Techniques for Skull Base Reconstruction in Endoscopic Surgery


Indications and Preoperative Considerations

  • Postoperative CSF leak is one of the most important complications secondary to endoscopic skull base surgery.

  • Skull base reconstruction techniques have been instrumental for the development of endoscopic skull base surgery. Continuous research has been done during the past decade on new approaches, techniques and materials to improve its clinical results.

  • Currently, the endoscopic endonasal approach is the preferred method for repair of anterior skull base and cerebrospinal fluid leakage in the majority of cases.

  • Besides being less invasive than its transcranial counterpart, different clinical series have demonstrated that endoscopic skull base repair is effective in over 90% of cases for closure of CSF leaks.

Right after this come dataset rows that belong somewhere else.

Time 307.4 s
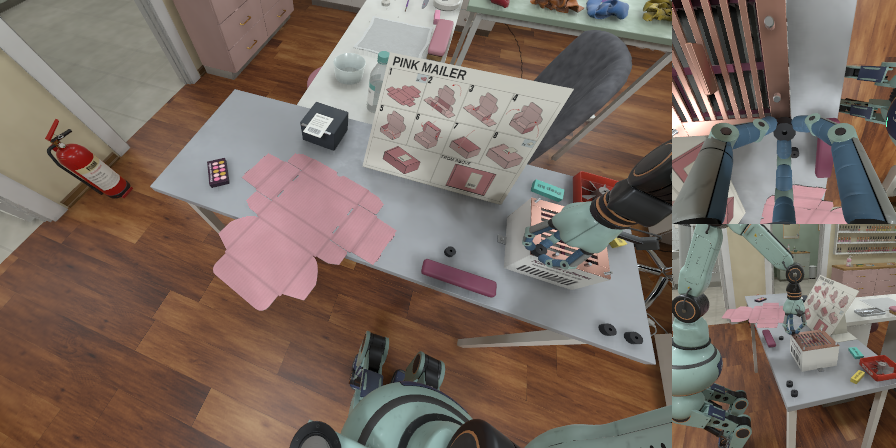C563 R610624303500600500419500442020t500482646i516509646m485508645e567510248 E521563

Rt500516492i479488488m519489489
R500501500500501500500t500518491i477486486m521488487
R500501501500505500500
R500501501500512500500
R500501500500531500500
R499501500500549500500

  • Numerous variations for the construction of skull base repair have been proposed, including:

    • Autologous materials: fascia lata, fat and pericranium grafts

    • Synthetic materials: Duragen, Duraseal

    • Bone flaps

    • Mucosal flaps: rescue flaps, turbinate flaps, Hadad–Bassagasteguy flap.

  • The vascularized nasoseptal flap or Hadad–Bassagasteguy (HB) flap is one of the most important technical developments of endoscopic surgery. It has a major role in the feasibility of extended approaches to the anterior, middle and posterior fossa, reducing the risks of postoperative CSF leakage in large skull base defects, to less than 5%.

  • Advantages of using a pedicled flap:

    • Promotion of rapid healing.

    • Provision of an effective barrier against CSF leaks.

    • Wide arc of rotation: the surgeon is able to reach defects from the frontal sinus to the lower clivus.

  • Different techniques may be applied for sellar reconstruction, including insertion of fat grafts and biological sealants, gasket seal and multilayer reconstruction techniques.

  • The surgeon must plan the skull base reconstruction depending on:

    • Etiology of the skull base defect.

    • If the defect has been a consequence of tumor resection it is important to consider the pathology, the location of the lesion and if the lesion requires further debulking.

    • When intraoperative CSF leakage is expected and/or observed (e.g. while resecting the suprasellar component).